But when the Jews of Thessalonica discovered Paul’s
whereabouts and the fact that he was preaching the
word of God in Beroea also, they went and persecuted
him there as well. Therefore, Paul had to once again
escape by sea all the way to Athens, where he would
later be joined by Silas and Timothy. Shortly
thereafter, the community of Thessalonica would
receive the first two Letters of Paul which bear
witness to the fervor and restlessness of a young
Church.
In Thessalonica,
the Christian community’s place of worship and
religion was the home, that is, the family with all
that it entailed at the time: social relations and
work.

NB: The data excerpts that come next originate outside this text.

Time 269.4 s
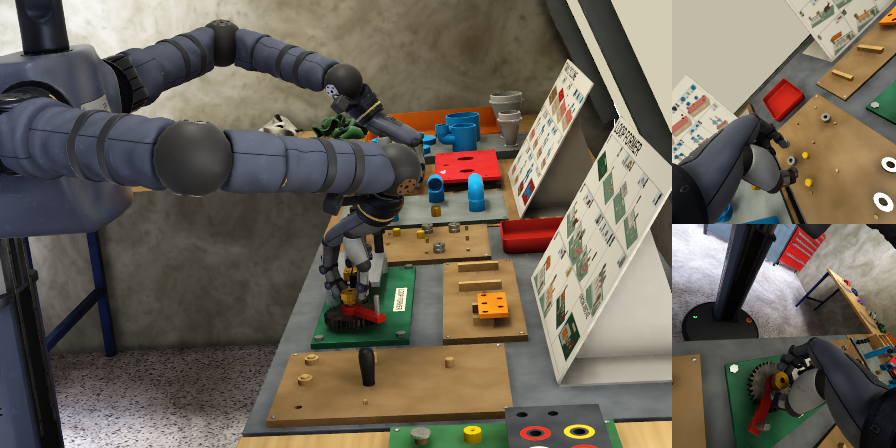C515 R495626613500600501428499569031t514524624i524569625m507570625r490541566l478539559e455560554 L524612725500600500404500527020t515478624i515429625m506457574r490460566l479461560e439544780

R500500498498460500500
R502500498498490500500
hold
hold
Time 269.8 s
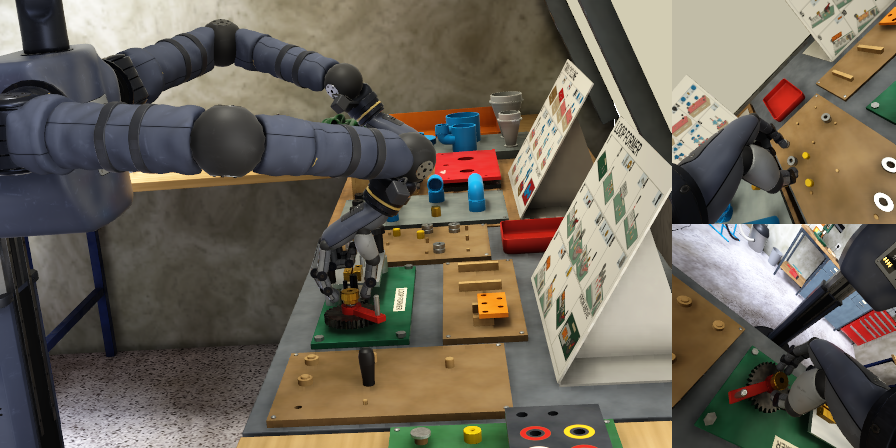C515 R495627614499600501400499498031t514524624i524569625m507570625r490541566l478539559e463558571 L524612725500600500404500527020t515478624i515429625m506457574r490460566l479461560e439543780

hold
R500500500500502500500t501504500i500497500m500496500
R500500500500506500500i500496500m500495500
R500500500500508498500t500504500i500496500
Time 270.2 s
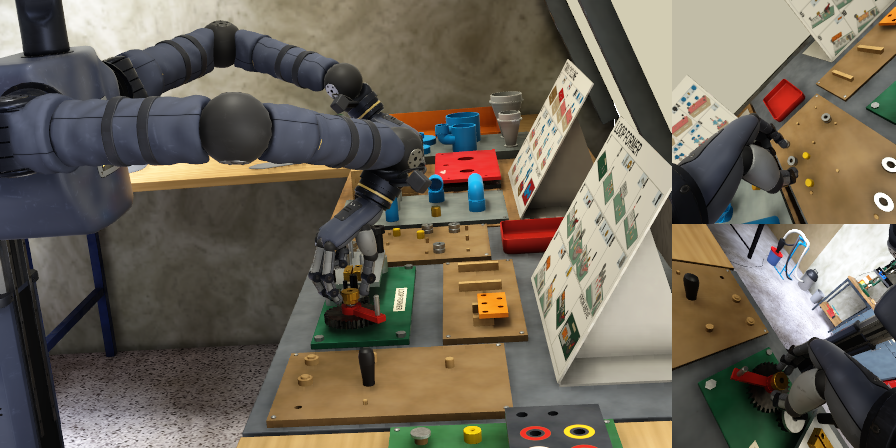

In particular it gathered in Jason’s home just
as the Church of Philippi met at Lydia’s.
ATHENS, THE
IDOLS
In the capital of Hellenism, where one would come to
study from all over the Roman Empire, Paul
encountered the Greek culture, “exasperated at the
sight of the city full of idols” (Acts 17:16). He
preached both in the Synagogue and in the public
square – even at the Aeropagus – thus provoking the
curiosity of intellectuals, “Epicurean and Stoic
philosophers”, but few of them adhered to the
Christian faith. “I even discovered an altar
inscribed, ‘To an Unknown God’. What therefore you
unknowingly worship, I proclaim to you” (Acts
17:23). (Paul never mentioned this episode. This
kind of speech recalls rather the preaching of the
first missionaries in the Hellenic churches at the
end of the first century to some pagans influenced
by Stoicism. The absence of any hints to the Cross
and salvation causes one to doubt that Paul ever
said these words).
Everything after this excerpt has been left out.